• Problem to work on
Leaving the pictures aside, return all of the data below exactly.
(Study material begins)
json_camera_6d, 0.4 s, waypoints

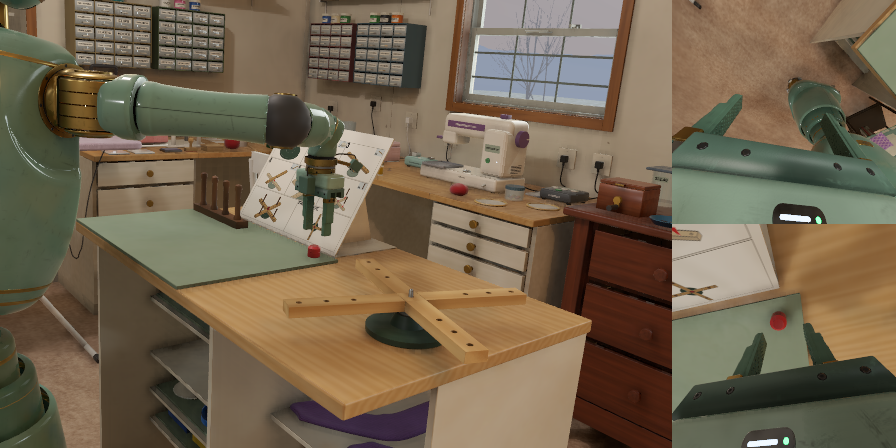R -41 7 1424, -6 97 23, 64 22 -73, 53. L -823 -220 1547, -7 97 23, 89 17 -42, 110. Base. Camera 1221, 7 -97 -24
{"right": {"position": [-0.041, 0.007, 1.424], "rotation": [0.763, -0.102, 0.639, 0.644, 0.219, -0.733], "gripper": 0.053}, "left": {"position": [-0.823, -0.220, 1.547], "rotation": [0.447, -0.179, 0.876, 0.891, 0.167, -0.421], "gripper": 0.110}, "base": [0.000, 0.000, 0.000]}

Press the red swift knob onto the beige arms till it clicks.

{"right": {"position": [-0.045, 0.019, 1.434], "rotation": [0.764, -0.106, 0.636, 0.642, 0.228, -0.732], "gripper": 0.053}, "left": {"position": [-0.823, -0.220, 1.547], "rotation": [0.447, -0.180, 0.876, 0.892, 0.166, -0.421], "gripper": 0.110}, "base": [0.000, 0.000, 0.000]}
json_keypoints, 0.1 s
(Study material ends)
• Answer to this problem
json_camera_6d, 0.4 s, waypoints

R -41 7 1424, -6 97 23, 64 22 -73, 53. L -823 -220 1547, -7 97 23, 89 17 -42, 110. Base. Camera 1221, 7 -97 -24
{"right": {"position": [-0.041, 0.007, 1.424], "rotation": [0.763, -0.102, 0.639, 0.644, 0.219, -0.733], "gripper": 0.053}, "left": {"position": [-0.823, -0.220, 1.547], "rotation": [0.447, -0.179, 0.876, 0.891, 0.167, -0.421], "gripper": 0.110}, "base": [0.000, 0.000, 0.000]}

Press the red swift knob onto the beige arms till it clicks.

{"right": {"position": [-0.045, 0.019, 1.434], "rotation": [0.764, -0.106, 0.636, 0.642, 0.228, -0.732], "gripper": 0.053}, "left": {"position": [-0.823, -0.220, 1.547], "rotation": [0.447, -0.180, 0.876, 0.892, 0.166, -0.421], "gripper": 0.110}, "base": [0.000, 0.000, 0.000]}
json_keypoints, 0.1 s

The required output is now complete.